Idealerweise haben Sie sich mit der DDoS-Problematik schon vorgängig auseinandergesetzt und eine gewisse DDoS-Abwehrbereitschaft erreicht.

• Sie kennen Ihre Infrastruktur und deren Schwächen. Welche Dienste sind so wichtig, dass deren Ausfall weitreichende Auswirkungen auf Ihre Organisation haben könnte. Versuchen Sie dabei auch an Basis Systeme zu denken, ohne die Ihre kritischen Geschäftsanwendungen nicht funktionieren.
• Sie kennen den "Normalzustand" Ihrer Netze und Systeme und erkennen Anomalien (IDS (Intrusion Detection Systeme), zentralisierte Logauswertung). Eine DDoS- Attacke sollte entdeckt werden, bevor Ihre Kunden sie bemerken können.
• Überwachen Sie die Verfügbarkeit Ihrer Kundenanwendungen auch aus der Sicht Ihrer Kunden, das heisst vom Internet her
• Ihre Systeme sind gehärtet (keine unnötigen Dienste, strikte Rechtevergabe, starke Authentisierung, usw.) und auf aktuellem Patch-Level. SYN-Cookies sind aktiviert etc.
• Eine vorgelagerte Firewall lässt nur benötige Protokolle zum System durch. Die Firewall verfügt über genügend Systemressourcen, um auch im Falle eines DDoS funktionsfähig zu bleiben. Dabei ist ein grosses Augenmerk auf die Connection Table sowie auf eine gute Regelverwaltung zu legen, damit sie im Notfall zusätzlich viele Blockierungsregeln implementieren können.

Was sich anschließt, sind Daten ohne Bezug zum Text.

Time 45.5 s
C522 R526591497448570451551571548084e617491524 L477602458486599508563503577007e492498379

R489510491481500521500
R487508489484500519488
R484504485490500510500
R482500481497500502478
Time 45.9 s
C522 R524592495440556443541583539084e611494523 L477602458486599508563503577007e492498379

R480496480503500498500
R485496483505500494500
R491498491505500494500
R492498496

• Prüfen Sie die Möglichkeiten eines GeoIP Blockings. Wenn Ihre Kunden vorwiegend aus der Schweiz und dem nahen Ausland stammen, können Sie ein Profil vordefinieren, welches IP Adressen aus diesem Raum entweder Priorität einräumt oder andere IP Adressen blockiert. Im Angriffsfall können Sie dieses Profil aktivieren und gewinnen so sehr schnell an Handlungsoptionen und zusätzlichem Schutz.
• Eine Web-Application Firewall minimiert die Angriffsfläche auf webbasierte Dienste.

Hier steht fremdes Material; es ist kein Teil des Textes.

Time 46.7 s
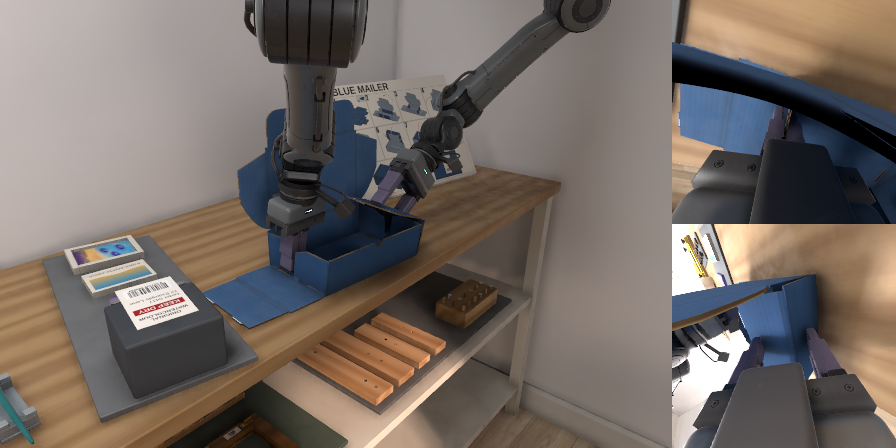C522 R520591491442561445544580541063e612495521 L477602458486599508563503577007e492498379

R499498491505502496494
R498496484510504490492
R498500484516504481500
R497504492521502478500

• Systeme, die potentiell Opfer einer DDoS Attacke werden könnten (z.B. Webauftritt), sollten an einem anderen Internet-Uplink hängen als die übrigen Systeme der Organisation. Die betroffenen Systeme können so einfacher unter den Schutzschild eines DDoS-Mitigation-Providers gestellt werden, ohne dabei die restlichen Systeme zu tangieren, die für das Tagesgeschäft nötig sind.
• Stellen Sie Ausweichlösungen bereit, z.B. eine statische Website mit minimalen Informationen, welche bei einem anderen Provider bereit steht und die Sie mit einer einfachen Änderung im DNS aktivieren können.

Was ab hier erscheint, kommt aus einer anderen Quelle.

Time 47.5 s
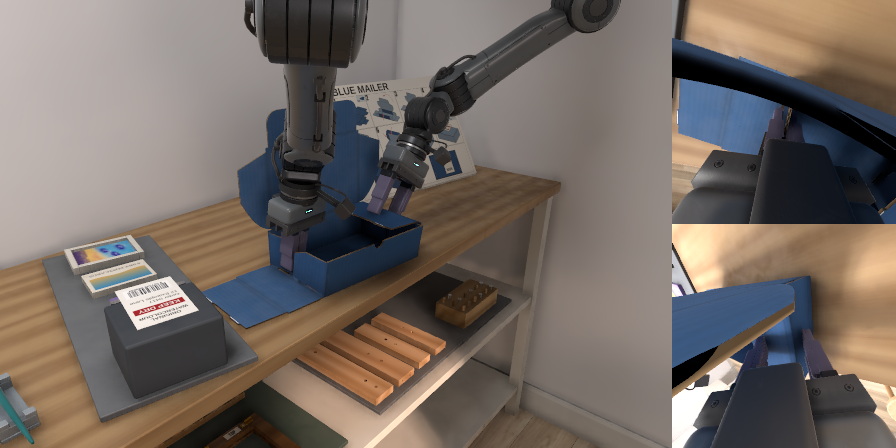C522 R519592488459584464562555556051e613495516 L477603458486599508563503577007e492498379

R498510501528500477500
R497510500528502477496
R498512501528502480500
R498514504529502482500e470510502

• Achten Sie generell darauf, eine gute Balance in den TTLs der DNS Server zu haben, so dass Sie genügend schnell eine Domänenauflösung umstellen können.
• Sie haben eine Strategie für den Fall einer DDoS Attacke. Die zuständigen Personen kennen das Vorgehen sowie die internen und externen Kontakte (Service Provider, Polizeistellen etc.)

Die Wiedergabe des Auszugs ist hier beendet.